The Fraser Institute, now world-renowned and respected—if only secretly respected by liberal-left zealots who fear and loathe them and try their hardest to ignore or downplay every report that they churn out—was created 30 years ago.  But still, after 30 years, the liberal-left media can’t utter or type the name without prefixing the label “the right-wing” before any utterance of “Fraser Institute” anytime they (reluctantly) mention them.  Of course if they had any common sense, which they don’t, they’d instead prefix “the intelligent visionary which if all their advice was taken Canada would be twice the country it is today” to “Fraser Institute”.

But if the liberal-left media insist on quantifying the degree to which things are “right-wing”, as if warning Canadians ahead of time, I’m going to join them in that war and beat them, as all conservatives should.  (Long-time readers of my column know that I actually joined this battle a long time ago).

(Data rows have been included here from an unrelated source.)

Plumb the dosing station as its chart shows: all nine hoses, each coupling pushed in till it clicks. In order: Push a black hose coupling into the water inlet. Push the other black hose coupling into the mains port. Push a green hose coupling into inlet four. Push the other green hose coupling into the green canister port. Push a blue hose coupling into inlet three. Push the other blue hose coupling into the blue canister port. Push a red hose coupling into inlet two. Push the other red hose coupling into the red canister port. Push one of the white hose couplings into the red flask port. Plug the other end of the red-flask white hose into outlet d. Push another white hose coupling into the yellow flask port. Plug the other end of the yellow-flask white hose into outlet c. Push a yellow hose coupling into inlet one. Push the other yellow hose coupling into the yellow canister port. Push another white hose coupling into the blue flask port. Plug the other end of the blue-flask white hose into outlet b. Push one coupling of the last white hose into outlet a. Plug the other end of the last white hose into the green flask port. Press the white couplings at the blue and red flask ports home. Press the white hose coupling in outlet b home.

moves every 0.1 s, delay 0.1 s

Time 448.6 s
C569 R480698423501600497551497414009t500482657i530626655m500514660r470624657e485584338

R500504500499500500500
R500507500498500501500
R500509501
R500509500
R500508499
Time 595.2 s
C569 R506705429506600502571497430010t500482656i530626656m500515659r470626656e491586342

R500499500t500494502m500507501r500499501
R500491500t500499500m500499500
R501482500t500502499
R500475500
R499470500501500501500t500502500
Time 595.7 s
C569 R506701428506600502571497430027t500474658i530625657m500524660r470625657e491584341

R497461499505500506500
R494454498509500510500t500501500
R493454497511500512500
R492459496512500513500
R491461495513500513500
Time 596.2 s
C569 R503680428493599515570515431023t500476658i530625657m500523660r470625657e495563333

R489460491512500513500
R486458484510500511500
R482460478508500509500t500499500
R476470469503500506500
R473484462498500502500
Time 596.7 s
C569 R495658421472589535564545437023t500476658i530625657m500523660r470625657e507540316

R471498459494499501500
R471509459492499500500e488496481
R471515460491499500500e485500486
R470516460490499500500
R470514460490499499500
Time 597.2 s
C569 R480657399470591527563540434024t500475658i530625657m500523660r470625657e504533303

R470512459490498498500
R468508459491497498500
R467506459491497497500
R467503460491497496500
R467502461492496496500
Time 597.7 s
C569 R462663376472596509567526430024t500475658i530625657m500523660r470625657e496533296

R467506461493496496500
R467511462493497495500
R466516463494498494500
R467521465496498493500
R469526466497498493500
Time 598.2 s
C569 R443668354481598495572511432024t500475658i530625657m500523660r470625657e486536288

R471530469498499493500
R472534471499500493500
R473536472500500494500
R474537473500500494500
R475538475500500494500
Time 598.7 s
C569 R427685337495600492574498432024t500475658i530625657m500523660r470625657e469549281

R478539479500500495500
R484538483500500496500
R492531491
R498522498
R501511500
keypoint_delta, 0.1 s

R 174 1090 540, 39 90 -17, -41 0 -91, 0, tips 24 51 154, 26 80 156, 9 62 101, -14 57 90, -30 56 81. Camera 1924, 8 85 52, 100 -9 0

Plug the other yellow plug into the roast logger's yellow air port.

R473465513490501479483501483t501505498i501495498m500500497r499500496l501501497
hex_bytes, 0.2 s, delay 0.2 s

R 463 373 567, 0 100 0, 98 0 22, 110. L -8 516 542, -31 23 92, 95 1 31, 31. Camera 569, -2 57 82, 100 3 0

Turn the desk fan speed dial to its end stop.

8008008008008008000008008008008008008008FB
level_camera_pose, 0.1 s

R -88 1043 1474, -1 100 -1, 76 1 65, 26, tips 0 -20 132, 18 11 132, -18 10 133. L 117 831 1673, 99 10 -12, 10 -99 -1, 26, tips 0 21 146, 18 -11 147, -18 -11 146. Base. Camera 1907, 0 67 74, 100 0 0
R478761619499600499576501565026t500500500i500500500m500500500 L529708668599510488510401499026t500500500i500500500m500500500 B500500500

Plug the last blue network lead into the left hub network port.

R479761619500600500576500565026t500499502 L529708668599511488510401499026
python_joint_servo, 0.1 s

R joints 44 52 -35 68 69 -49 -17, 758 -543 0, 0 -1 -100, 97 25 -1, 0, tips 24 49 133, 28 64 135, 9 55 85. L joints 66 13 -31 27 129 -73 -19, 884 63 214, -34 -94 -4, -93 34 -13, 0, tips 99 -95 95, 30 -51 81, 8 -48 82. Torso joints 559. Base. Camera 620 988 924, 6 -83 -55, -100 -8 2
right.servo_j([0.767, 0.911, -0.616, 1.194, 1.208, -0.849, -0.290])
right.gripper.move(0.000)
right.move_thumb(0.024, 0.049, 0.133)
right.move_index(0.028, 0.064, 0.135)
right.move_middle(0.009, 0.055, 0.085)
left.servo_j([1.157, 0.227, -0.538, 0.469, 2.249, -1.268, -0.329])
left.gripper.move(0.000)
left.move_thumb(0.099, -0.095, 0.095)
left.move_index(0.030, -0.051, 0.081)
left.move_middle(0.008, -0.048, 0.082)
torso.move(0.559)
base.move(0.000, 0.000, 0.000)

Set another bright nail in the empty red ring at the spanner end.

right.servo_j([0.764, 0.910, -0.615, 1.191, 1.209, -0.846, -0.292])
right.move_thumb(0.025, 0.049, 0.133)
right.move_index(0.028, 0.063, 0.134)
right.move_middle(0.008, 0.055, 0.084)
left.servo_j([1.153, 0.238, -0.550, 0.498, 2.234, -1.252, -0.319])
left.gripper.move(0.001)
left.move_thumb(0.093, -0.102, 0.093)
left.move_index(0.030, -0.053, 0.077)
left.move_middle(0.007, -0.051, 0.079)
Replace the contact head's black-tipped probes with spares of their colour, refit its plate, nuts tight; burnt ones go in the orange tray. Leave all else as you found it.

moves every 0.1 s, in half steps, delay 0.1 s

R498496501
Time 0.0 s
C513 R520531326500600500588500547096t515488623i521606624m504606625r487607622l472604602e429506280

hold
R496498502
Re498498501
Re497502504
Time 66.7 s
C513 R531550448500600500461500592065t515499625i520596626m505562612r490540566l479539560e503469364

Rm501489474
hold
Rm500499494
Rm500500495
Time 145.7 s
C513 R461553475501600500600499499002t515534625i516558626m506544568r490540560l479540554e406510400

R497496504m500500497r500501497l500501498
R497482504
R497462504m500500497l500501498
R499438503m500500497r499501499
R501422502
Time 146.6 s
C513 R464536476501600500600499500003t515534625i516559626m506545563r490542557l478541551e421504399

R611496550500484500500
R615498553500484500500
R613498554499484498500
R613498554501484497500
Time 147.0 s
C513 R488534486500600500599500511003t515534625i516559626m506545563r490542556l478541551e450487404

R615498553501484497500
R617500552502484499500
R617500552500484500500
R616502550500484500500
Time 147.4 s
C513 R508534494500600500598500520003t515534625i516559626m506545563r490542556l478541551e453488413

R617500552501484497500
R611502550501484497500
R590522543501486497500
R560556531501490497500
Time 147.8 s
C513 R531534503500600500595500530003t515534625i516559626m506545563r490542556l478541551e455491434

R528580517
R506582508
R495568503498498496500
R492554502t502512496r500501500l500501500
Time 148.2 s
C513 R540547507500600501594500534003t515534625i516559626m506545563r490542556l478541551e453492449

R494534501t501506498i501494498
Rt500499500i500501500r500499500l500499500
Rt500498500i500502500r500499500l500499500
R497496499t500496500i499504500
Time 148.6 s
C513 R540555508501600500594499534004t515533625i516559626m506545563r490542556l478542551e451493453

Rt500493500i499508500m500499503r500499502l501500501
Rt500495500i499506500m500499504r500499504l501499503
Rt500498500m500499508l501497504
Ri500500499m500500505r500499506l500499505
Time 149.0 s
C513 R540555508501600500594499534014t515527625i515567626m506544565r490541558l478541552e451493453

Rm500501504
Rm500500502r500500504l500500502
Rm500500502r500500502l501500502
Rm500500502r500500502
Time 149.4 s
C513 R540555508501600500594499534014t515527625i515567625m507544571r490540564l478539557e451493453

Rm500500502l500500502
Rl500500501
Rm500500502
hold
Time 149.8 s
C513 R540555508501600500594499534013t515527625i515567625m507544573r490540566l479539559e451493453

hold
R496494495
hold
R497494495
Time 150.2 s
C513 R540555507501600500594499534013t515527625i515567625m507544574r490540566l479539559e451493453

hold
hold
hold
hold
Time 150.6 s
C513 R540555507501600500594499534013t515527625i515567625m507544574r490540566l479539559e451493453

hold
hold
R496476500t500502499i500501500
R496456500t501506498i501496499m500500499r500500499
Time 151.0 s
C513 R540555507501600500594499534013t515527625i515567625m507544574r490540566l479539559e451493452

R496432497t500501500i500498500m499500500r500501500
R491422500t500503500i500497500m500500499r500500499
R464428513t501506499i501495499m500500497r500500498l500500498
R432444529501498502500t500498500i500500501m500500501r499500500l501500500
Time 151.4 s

Today’s Windsor Star editorial dares mention them in a positive light.  Expect none of this kind of tribute from the (totally biased left-wing LLLLiberal) Globe and Mail, and the (extreme left-wing near-Marxist joke) Toronto Star. And at the extreme-left-wing state-run media giant, the CBC?  Well their tiny elitist liberal air-filled self-important art-heads would simultaneously explode, scattering bits of pink socialist gaseous nothingness about their 362 mega-studios located on prime real estate across Canada, if they ever said a positive thing about the Fraser Institute. 

[…]

With every new study or book from the Fraser Institute, the Canadian establishment just about had a collective aneurysm. Rethink rent control? Abolish minimum-wage laws? Impose standardized testing in public schools? The country’s power-brokers in the Toronto-Ottawa-Montreal corridor—the civil service, academics, the media—saw the Fraser folks as an alien western invader in the body politic. Any news report about the Fraser Institute inevitably contained the dismissive epithet “right-wing.”

The great irony is that we’re all “right wing” now. Even the Canadian Labour Congress has finally admitted that free trade is good for the country. Thanks in part to the Fraser Institute, there’s also a consensus that government deficits are a bad thing, and that any political party that doesn’t at least pay lip service to fiscal discipline is unelectable. As Ontario Liberal Premier Dalton McGuinty once put it, running a balanced budget is today the price of admission for government. (Mr. McGuinty needs reminding of those words, but that’s another editorial.)

At a recent dinner in Calgary honouring the Institute’s 30th anniversary, Preston Manning recalled how in the 1980s he and other members of the Reform Party were labelled “extremist” because they championed fiscal conservatism, only to see the Liberal government shamelessly steal those very ideas. Former Liberal prime minister Jean Chretien and then-finance minister Paul Martin will go down in the history books as deficit slayers, but they owe their own debt to Mr. Manning and his economic advisers who, in turn, were influenced by the Fraser Institute.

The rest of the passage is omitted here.